The following is copied from the back of the 1978 trail map.
It was written by Lyle Mitchell - State Historical Society of Colorado.
"Thrills indeed await the follower of the ski trails when
he reaches two-mile-high Berthoud Pass, where it straddles Colorado's Continental
Divide. If he stands there with skis under him, he is likely to find himself
in a quandary as to whether he shall strike out toward San Francisco or
St. Louis, for the Atlantic or Pacific Ocean. These passes of the Continental
Divide, deep in snow eight months in the year, now accessible by automobile
through the winter, are setting up the Rockies as offering the most satisfactory
and spectacular skiing in all the world."
Thus William Atherton DuPuy described skiing Berthoud Pass in a 1938 forest service booklet - skiing that in the 1946 season gave Berthoud 30,000 of Colorado's 100,000 skiers.
The spectacle of Berthoud Pass was first experienced by Captain Edward S. Berthoud, Jim Bridger, and five other men on May 12, 1861. After John Graves and Judge H.C. Cowles reported seeing a depression in the mountains North of Empire on the first of September, 1860, the federal government commissioned an expedition led by Berthoud to explore the pass as a possible overland mail route.
Berthoud's report resulted in the route from Empire to Hot Sulfur Springs which led Denver author, Chauncey Thomas, lying in a Washington D.C. park on a sultry afternoon, to write the famous "Snow Story" about delivering the mail in a Berthoud Pass blizzard.

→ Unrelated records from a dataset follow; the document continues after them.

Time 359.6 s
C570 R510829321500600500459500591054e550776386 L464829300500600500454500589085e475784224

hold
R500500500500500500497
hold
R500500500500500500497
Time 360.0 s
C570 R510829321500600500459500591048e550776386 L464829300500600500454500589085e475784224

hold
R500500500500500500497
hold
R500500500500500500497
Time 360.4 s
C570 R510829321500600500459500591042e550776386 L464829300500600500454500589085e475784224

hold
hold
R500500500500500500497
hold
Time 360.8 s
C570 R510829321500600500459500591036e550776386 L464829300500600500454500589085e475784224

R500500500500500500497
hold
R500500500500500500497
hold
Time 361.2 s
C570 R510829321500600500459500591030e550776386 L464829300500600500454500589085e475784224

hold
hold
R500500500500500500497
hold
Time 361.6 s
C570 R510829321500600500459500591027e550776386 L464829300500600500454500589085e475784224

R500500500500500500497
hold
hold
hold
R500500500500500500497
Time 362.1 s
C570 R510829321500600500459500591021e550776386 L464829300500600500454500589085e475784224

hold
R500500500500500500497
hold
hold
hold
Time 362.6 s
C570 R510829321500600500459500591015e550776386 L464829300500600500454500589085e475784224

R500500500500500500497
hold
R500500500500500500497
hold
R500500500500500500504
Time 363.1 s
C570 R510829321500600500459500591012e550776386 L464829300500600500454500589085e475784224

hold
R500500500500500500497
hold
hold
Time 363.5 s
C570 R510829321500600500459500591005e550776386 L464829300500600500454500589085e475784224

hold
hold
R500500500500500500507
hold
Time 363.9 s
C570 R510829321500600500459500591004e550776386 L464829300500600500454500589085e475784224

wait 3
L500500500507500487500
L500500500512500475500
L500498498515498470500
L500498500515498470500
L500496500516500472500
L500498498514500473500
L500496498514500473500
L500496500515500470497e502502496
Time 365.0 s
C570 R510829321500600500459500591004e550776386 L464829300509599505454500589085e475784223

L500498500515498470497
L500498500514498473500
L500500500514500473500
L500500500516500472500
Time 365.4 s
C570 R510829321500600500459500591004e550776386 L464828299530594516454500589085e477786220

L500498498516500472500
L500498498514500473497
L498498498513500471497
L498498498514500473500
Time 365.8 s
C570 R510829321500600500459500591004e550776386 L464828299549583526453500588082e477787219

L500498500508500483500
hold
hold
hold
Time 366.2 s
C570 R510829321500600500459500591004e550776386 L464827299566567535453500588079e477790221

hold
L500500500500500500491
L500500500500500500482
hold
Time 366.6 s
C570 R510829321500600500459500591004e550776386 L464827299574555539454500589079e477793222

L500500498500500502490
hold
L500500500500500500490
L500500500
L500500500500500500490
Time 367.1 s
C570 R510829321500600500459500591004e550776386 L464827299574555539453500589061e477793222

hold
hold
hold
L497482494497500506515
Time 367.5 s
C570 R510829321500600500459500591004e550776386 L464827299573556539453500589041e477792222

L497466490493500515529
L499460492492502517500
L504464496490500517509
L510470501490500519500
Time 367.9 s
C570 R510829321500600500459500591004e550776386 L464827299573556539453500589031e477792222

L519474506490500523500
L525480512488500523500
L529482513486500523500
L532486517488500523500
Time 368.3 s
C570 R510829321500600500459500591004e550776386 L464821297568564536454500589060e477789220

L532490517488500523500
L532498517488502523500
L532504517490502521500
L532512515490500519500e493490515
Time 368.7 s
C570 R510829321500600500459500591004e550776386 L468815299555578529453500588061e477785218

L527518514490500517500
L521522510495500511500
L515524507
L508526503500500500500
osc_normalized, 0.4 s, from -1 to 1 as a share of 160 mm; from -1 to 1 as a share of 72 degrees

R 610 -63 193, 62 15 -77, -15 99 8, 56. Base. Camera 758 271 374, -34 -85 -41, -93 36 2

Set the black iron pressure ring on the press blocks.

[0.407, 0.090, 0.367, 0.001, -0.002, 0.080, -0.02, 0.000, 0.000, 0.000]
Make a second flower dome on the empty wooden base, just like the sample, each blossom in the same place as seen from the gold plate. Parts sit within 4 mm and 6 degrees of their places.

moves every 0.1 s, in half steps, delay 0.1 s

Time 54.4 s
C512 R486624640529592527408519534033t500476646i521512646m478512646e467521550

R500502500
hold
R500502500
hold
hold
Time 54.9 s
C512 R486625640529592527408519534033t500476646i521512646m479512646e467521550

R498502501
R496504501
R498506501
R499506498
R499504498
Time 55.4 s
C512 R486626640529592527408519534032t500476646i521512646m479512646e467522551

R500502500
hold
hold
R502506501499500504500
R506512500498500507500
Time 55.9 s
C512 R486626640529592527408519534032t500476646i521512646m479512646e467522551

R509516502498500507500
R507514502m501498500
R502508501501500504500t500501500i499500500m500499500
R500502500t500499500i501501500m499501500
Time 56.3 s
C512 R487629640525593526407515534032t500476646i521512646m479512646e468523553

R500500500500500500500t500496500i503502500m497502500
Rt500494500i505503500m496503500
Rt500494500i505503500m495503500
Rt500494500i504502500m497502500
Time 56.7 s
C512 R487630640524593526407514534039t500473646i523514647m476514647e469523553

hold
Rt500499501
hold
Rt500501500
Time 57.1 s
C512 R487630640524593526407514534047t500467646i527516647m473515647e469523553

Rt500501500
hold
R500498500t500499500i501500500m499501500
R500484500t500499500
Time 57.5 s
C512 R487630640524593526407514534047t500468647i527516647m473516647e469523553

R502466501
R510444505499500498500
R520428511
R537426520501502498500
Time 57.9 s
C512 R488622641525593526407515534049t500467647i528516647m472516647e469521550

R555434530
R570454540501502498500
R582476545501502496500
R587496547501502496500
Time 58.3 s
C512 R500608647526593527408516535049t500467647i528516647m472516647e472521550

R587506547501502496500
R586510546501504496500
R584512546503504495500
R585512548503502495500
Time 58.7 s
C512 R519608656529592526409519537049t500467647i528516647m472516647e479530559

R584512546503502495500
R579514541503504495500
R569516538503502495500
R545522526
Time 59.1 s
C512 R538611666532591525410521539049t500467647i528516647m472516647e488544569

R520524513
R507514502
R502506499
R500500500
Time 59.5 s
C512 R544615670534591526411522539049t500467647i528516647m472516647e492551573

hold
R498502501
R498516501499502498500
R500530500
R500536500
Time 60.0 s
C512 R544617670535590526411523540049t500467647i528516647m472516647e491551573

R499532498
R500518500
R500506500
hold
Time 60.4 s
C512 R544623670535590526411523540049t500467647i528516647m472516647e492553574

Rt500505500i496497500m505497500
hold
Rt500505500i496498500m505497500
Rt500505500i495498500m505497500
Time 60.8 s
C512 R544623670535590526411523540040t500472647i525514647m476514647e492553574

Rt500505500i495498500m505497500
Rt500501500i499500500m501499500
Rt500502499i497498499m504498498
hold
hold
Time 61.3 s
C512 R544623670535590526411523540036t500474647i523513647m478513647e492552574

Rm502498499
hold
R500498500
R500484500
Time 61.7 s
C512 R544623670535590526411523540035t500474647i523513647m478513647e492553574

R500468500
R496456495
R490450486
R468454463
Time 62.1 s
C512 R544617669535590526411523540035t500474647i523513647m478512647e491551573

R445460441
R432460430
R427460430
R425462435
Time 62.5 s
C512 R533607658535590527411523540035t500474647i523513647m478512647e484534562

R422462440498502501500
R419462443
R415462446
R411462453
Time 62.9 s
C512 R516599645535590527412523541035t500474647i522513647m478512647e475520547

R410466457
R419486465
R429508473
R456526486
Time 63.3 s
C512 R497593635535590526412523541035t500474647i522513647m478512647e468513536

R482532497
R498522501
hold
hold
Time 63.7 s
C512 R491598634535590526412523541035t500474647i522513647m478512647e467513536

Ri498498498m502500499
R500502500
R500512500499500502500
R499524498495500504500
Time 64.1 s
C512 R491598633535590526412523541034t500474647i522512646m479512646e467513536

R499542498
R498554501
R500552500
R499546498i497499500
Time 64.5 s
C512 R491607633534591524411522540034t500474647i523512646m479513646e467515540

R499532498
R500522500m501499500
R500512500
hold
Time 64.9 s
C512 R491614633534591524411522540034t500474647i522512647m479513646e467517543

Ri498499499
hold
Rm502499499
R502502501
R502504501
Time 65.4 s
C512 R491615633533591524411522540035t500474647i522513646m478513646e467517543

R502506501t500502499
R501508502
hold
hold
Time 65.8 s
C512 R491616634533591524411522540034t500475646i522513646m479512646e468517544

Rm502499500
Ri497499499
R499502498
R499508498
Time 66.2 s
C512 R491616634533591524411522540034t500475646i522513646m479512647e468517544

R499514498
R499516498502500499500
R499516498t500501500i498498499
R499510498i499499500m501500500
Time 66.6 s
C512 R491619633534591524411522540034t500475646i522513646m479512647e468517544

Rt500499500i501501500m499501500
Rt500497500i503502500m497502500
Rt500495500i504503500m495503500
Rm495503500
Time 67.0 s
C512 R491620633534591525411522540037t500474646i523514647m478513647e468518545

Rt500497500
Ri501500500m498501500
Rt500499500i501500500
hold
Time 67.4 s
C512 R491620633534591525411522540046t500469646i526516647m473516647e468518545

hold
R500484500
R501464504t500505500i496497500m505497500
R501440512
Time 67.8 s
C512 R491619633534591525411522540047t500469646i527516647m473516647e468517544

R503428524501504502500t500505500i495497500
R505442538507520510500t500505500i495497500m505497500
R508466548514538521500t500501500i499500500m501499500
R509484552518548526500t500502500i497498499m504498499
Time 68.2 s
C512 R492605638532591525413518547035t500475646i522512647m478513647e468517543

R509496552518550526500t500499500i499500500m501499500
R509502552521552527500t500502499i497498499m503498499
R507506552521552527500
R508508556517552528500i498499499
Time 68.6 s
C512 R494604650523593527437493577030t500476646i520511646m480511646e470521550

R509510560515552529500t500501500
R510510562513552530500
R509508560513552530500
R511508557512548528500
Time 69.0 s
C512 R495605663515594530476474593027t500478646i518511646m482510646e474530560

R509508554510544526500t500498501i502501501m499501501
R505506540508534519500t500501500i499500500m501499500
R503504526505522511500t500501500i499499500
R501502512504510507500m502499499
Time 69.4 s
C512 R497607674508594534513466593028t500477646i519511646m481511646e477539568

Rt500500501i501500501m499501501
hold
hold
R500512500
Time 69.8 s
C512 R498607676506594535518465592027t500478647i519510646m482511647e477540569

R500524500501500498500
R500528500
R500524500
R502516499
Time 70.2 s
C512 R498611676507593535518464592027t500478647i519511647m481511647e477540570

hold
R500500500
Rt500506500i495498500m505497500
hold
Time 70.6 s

Skiing on Berthoud Pass was greatly enhanced by the development of an all-season road across the pass. When the road was paved in 1938, the event was marked by two months of celebrations, including parades and a re-enactment on a pony express ride from Topeka to Denver. On July 3, a crowd of 3,500 (20,000 were turned away) munched on buffalo burgers while Miss Berthoud Pass and the governors of Colorado and Utah cut the ribbon.
But the skiing facilities at Berthoud had already drawn attention. When
the rope tow, at the time one of the longest in the country, opened in
February of 1937, the Rocky mountain News reported, "while the crowd
looked on, the giant ropes began their upward and downward sweep and moved
along without a hitch. The strong motors were barely audible and the ropes
provided a pull sufficient to carry as many as are able to ride the tow
at one time."
Those facilities now include the world's first double chair-lift, installed in 1947, and lodges on Berthoud Pass and West portal. When the lodges were authorized by the federal government in 1938, - at a cost of $115,000 each - the Leadville Herald Democrat said that in addition to providing the finest facilities in the area, they "would strive to make possible for any $20 a week clerk a few days each winter in a snowy sports playground.
It is hoped that all $20 a week clerks enjoy the Berthoud Pass ski area as much now as they did in 1938.